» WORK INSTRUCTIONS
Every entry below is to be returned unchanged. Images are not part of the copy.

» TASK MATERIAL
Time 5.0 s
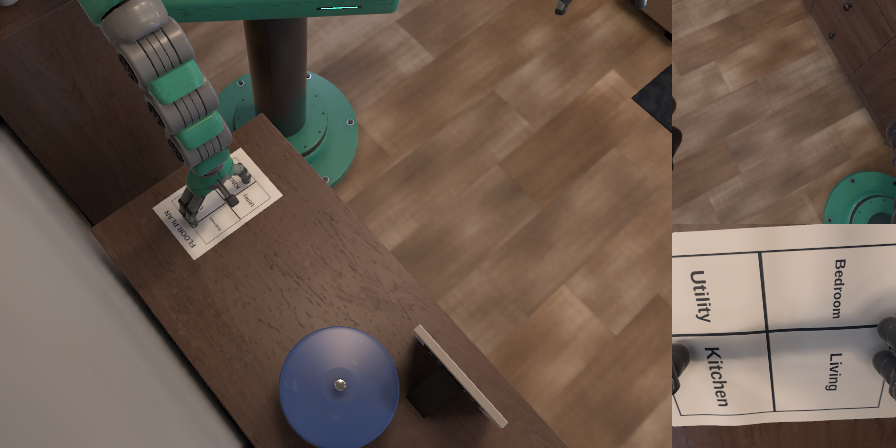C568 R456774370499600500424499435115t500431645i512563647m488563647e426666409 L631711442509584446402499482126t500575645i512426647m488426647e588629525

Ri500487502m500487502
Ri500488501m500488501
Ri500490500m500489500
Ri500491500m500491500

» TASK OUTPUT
Time 5.0 s
C568 R456774370499600500424499435115t500431645i512563647m488563647e426666409 L631711442509584446402499482126t500575645i512426647m488426647e588629525

Ri500487502m500487502
Ri500488501m500488501
Ri500490500m500489500
Ri500491500m500491500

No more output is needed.